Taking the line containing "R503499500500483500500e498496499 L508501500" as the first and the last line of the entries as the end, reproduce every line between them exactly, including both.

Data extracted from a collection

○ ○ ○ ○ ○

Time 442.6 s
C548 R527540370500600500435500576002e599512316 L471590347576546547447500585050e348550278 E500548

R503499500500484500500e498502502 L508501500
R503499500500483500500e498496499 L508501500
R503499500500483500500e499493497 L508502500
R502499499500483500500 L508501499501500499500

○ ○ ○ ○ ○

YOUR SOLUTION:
R503499500500483500500e498496499 L508501500
R503499500500483500500e499493497 L508502500
R502499499500483500500 L508501499501500499500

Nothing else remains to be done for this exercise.